Second monthly repayment

  • payment calculated on original £200,000 loan at 5.10% per annum: £850.00
  • size of actual interest repayment on £179,915: £764.64
  • capital repaid: £85.36
  • outstanding loan balance: £199,829.64

Twelfth monthly repayment (loan balance: £199,044.82)

  • payment calculated on original £200,000 loan at 5.10% per annum: £850.00
  • size of actual interest repayment on £199,044.82: £760.94
  • capital repaid: £89.06
  • outstanding loan balance: £198,995.82

Advantages of a buy-to-let offset mortgage

  • You can build equity faster. Unless you opt for a capital repayment mortgage, you would ordinarily rely on overpayments or price growth to build equity. By reducing your outstanding debt, a buy-to-let offset mortgage allows you to augment your equity growth and repay your loan sooner.
  • Your savings will remain accessible. You can see that an offset facility works in a similar way to overpayments. Unlike overpayments, though, the savings that you offset against your mortgage interest remain accessible at any time. Overpayments are tied up in equity and much more difficult to re-borrow if needed.
  • You will save on mortgage interest. The capital excess from your repayments reduces your debt. The less you owe to your lender, the less interest you pay. By reducing your interest bill in this way, you may be able to gain more from your cash savings than you would by earning interest on them.

Are there many buy-to-let offset mortgages available?

At present, few lenders are offering buy-to-let mortgages with offset facilities.

Buy-to-let landlords are likely to need to access their savings more frequently than homeowners. They may need to fund a repair or an improvement. They may wish to expand their portfolio, or they might experience a void period or rental arrears. Without a large sum in savings, the interest benefit of a buy-to-let offset mortgage might be negligible.

Furthermore, buy-to-let interest payments are a tax-deductible expense for landlords. Capital repayments are not. The added tax payable may outweigh the interest you save by decreasing your mortgage balance.

Because of the scarcity of buy-to-let offset mortgages, the interest rates and fees available to you may be higher than for a traditional mortgage. You may need to talk to your advisor to determine whether the benefit of offsetting savings will outweigh the benefit of opting for a cheaper loan.

For these reasons, buy-to-let offset mortgages are something of a niche product.

This may change in the near future

Legislation taking effect between April 2017 and April 2021 will change the way landlords calculate their tax. The government will restrict the tax relief available to landlords and as a result, large interest repayments may no longer be as tax-efficient.

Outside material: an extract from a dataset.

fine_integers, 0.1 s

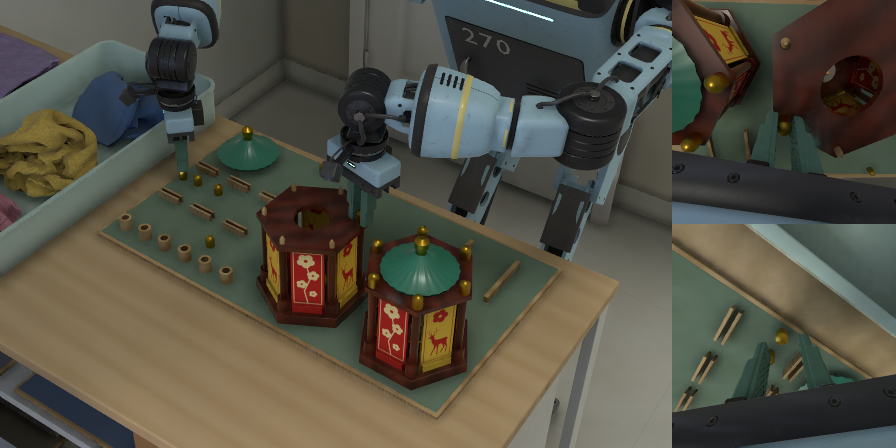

Buy-to-let lenders are responsive to the needs of the market. When the tax changes take effect, demand among landlords for features such as offset facilities may increase. It is quite possible that more lenders will begin to offer this.

If so, landlords will benefit from a greater selection of offset products with more competitive rates and fees. These products may offer more options, such as the ability to reduce your monthly repayments rather than the outstanding debt.

Enquire about a buy-to-let offset mortgage

Whether a buy-to-let offset mortgage is right for you will depend on your personal circumstances and plans for your investment. To discuss your options with one of our advisors, call us on the number above or click the button below to enquire today.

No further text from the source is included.